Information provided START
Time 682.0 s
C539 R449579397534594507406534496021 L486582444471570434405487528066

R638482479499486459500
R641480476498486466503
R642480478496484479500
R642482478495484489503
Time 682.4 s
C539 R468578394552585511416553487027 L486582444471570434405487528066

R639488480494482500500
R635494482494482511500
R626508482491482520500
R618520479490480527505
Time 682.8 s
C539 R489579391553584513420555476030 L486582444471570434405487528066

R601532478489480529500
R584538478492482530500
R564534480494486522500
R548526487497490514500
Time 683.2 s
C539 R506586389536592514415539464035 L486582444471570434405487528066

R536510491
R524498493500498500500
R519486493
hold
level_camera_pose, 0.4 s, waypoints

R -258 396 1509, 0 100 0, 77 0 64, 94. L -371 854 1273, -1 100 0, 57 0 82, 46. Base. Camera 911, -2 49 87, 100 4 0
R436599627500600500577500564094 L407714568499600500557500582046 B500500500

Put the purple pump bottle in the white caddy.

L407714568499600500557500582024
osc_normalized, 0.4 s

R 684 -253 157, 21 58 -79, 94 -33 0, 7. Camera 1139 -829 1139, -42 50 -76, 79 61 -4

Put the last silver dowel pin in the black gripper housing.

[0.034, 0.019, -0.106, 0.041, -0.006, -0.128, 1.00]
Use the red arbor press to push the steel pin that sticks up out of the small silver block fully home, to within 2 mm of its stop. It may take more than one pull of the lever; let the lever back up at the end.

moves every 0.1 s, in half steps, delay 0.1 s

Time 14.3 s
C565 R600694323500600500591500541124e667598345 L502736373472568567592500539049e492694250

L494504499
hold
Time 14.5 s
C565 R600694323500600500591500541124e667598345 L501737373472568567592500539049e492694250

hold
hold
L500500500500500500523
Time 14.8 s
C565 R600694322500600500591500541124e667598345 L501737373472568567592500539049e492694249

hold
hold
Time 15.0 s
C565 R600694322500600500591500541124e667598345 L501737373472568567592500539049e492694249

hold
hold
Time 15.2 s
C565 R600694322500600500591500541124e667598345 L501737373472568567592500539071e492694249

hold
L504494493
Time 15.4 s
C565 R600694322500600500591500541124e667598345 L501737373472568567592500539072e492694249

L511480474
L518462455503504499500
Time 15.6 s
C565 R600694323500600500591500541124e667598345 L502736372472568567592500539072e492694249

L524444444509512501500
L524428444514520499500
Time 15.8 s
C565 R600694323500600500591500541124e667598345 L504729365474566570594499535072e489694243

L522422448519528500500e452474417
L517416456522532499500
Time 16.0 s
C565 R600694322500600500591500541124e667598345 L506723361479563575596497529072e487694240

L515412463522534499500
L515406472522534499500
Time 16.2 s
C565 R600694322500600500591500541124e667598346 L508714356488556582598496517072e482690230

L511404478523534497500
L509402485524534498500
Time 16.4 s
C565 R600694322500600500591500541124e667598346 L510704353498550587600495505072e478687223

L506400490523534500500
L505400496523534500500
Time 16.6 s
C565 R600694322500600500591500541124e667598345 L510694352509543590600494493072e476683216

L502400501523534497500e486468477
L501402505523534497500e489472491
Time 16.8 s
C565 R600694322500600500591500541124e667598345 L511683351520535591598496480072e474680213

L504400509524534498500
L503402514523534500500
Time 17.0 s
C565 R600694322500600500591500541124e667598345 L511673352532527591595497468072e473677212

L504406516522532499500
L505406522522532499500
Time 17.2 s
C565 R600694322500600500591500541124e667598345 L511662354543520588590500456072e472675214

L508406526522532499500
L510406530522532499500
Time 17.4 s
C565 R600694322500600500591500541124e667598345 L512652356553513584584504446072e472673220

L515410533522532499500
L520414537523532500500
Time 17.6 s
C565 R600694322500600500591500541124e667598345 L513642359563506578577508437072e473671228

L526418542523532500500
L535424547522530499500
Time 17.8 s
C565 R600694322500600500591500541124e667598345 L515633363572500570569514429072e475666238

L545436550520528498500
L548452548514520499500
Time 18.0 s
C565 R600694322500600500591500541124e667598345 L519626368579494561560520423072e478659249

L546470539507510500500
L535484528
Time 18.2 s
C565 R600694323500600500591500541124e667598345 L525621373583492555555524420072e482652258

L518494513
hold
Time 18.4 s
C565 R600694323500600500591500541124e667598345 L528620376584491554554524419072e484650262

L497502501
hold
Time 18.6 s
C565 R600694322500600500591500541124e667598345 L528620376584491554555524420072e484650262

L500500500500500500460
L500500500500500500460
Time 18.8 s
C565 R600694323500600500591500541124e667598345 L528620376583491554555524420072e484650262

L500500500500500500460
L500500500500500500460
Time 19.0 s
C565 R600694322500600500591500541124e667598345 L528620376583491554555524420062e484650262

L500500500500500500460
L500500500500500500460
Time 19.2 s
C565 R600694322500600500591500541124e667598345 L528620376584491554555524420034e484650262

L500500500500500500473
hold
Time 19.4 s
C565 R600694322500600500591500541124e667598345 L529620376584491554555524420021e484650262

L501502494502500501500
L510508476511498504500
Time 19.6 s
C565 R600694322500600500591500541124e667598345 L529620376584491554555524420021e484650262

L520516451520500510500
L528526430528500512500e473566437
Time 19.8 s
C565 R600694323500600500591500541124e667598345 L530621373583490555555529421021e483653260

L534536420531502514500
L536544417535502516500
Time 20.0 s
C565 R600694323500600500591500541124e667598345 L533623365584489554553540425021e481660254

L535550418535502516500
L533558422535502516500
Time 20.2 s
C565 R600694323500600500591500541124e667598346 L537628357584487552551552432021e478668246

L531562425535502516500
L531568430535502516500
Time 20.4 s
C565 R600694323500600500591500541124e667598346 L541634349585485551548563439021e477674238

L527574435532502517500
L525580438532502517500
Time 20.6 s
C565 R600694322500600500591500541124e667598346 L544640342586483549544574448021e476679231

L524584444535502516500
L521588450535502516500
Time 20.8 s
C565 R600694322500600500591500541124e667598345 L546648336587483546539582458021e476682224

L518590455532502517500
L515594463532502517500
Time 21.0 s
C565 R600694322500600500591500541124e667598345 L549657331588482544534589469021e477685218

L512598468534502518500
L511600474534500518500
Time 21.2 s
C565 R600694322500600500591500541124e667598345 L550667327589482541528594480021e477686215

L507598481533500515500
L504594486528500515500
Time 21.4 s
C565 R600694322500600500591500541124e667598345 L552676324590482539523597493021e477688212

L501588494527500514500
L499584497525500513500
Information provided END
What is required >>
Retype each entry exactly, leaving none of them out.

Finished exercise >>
Time 682.0 s
C539 R449579397534594507406534496021 L486582444471570434405487528066

R638482479499486459500
R641480476498486466503
R642480478496484479500
R642482478495484489503
Time 682.4 s
C539 R468578394552585511416553487027 L486582444471570434405487528066

R639488480494482500500
R635494482494482511500
R626508482491482520500
R618520479490480527505
Time 682.8 s
C539 R489579391553584513420555476030 L486582444471570434405487528066

R601532478489480529500
R584538478492482530500
R564534480494486522500
R548526487497490514500
Time 683.2 s
C539 R506586389536592514415539464035 L486582444471570434405487528066

R536510491
R524498493500498500500
R519486493
hold
level_camera_pose, 0.4 s, waypoints

R -258 396 1509, 0 100 0, 77 0 64, 94. L -371 854 1273, -1 100 0, 57 0 82, 46. Base. Camera 911, -2 49 87, 100 4 0
R436599627500600500577500564094 L407714568499600500557500582046 B500500500

Put the purple pump bottle in the white caddy.

L407714568499600500557500582024
osc_normalized, 0.4 s

R 684 -253 157, 21 58 -79, 94 -33 0, 7. Camera 1139 -829 1139, -42 50 -76, 79 61 -4

Put the last silver dowel pin in the black gripper housing.

[0.034, 0.019, -0.106, 0.041, -0.006, -0.128, 1.00]
Use the red arbor press to push the steel pin that sticks up out of the small silver block fully home, to within 2 mm of its stop. It may take more than one pull of the lever; let the lever back up at the end.

moves every 0.1 s, in half steps, delay 0.1 s

Time 14.3 s
C565 R600694323500600500591500541124e667598345 L502736373472568567592500539049e492694250

L494504499
hold
Time 14.5 s
C565 R600694323500600500591500541124e667598345 L501737373472568567592500539049e492694250

hold
hold
L500500500500500500523
Time 14.8 s
C565 R600694322500600500591500541124e667598345 L501737373472568567592500539049e492694249

hold
hold
Time 15.0 s
C565 R600694322500600500591500541124e667598345 L501737373472568567592500539049e492694249

hold
hold
Time 15.2 s
C565 R600694322500600500591500541124e667598345 L501737373472568567592500539071e492694249

hold
L504494493
Time 15.4 s
C565 R600694322500600500591500541124e667598345 L501737373472568567592500539072e492694249

L511480474
L518462455503504499500
Time 15.6 s
C565 R600694323500600500591500541124e667598345 L502736372472568567592500539072e492694249

L524444444509512501500
L524428444514520499500
Time 15.8 s
C565 R600694323500600500591500541124e667598345 L504729365474566570594499535072e489694243

L522422448519528500500e452474417
L517416456522532499500
Time 16.0 s
C565 R600694322500600500591500541124e667598345 L506723361479563575596497529072e487694240

L515412463522534499500
L515406472522534499500
Time 16.2 s
C565 R600694322500600500591500541124e667598346 L508714356488556582598496517072e482690230

L511404478523534497500
L509402485524534498500
Time 16.4 s
C565 R600694322500600500591500541124e667598346 L510704353498550587600495505072e478687223

L506400490523534500500
L505400496523534500500
Time 16.6 s
C565 R600694322500600500591500541124e667598345 L510694352509543590600494493072e476683216

L502400501523534497500e486468477
L501402505523534497500e489472491
Time 16.8 s
C565 R600694322500600500591500541124e667598345 L511683351520535591598496480072e474680213

L504400509524534498500
L503402514523534500500
Time 17.0 s
C565 R600694322500600500591500541124e667598345 L511673352532527591595497468072e473677212

L504406516522532499500
L505406522522532499500
Time 17.2 s
C565 R600694322500600500591500541124e667598345 L511662354543520588590500456072e472675214

L508406526522532499500
L510406530522532499500
Time 17.4 s
C565 R600694322500600500591500541124e667598345 L512652356553513584584504446072e472673220

L515410533522532499500
L520414537523532500500
Time 17.6 s
C565 R600694322500600500591500541124e667598345 L513642359563506578577508437072e473671228

L526418542523532500500
L535424547522530499500
Time 17.8 s
C565 R600694322500600500591500541124e667598345 L515633363572500570569514429072e475666238

L545436550520528498500
L548452548514520499500
Time 18.0 s
C565 R600694322500600500591500541124e667598345 L519626368579494561560520423072e478659249

L546470539507510500500
L535484528
Time 18.2 s
C565 R600694323500600500591500541124e667598345 L525621373583492555555524420072e482652258

L518494513
hold
Time 18.4 s
C565 R600694323500600500591500541124e667598345 L528620376584491554554524419072e484650262

L497502501
hold
Time 18.6 s
C565 R600694322500600500591500541124e667598345 L528620376584491554555524420072e484650262

L500500500500500500460
L500500500500500500460
Time 18.8 s
C565 R600694323500600500591500541124e667598345 L528620376583491554555524420072e484650262

L500500500500500500460
L500500500500500500460
Time 19.0 s
C565 R600694322500600500591500541124e667598345 L528620376583491554555524420062e484650262

L500500500500500500460
L500500500500500500460
Time 19.2 s
C565 R600694322500600500591500541124e667598345 L528620376584491554555524420034e484650262

L500500500500500500473
hold
Time 19.4 s
C565 R600694322500600500591500541124e667598345 L529620376584491554555524420021e484650262

L501502494502500501500
L510508476511498504500
Time 19.6 s
C565 R600694322500600500591500541124e667598345 L529620376584491554555524420021e484650262

L520516451520500510500
L528526430528500512500e473566437
Time 19.8 s
C565 R600694323500600500591500541124e667598345 L530621373583490555555529421021e483653260

L534536420531502514500
L536544417535502516500
Time 20.0 s
C565 R600694323500600500591500541124e667598345 L533623365584489554553540425021e481660254

L535550418535502516500
L533558422535502516500
Time 20.2 s
C565 R600694323500600500591500541124e667598346 L537628357584487552551552432021e478668246

L531562425535502516500
L531568430535502516500
Time 20.4 s
C565 R600694323500600500591500541124e667598346 L541634349585485551548563439021e477674238

L527574435532502517500
L525580438532502517500
Time 20.6 s
C565 R600694322500600500591500541124e667598346 L544640342586483549544574448021e476679231

L524584444535502516500
L521588450535502516500
Time 20.8 s
C565 R600694322500600500591500541124e667598345 L546648336587483546539582458021e476682224

L518590455532502517500
L515594463532502517500
Time 21.0 s
C565 R600694322500600500591500541124e667598345 L549657331588482544534589469021e477685218

L512598468534502518500
L511600474534500518500
Time 21.2 s
C565 R600694322500600500591500541124e667598345 L550667327589482541528594480021e477686215

L507598481533500515500
L504594486528500515500
Time 21.4 s
C565 R600694322500600500591500541124e667598345 L552676324590482539523597493021e477688212

L501588494527500514500
L499584497525500513500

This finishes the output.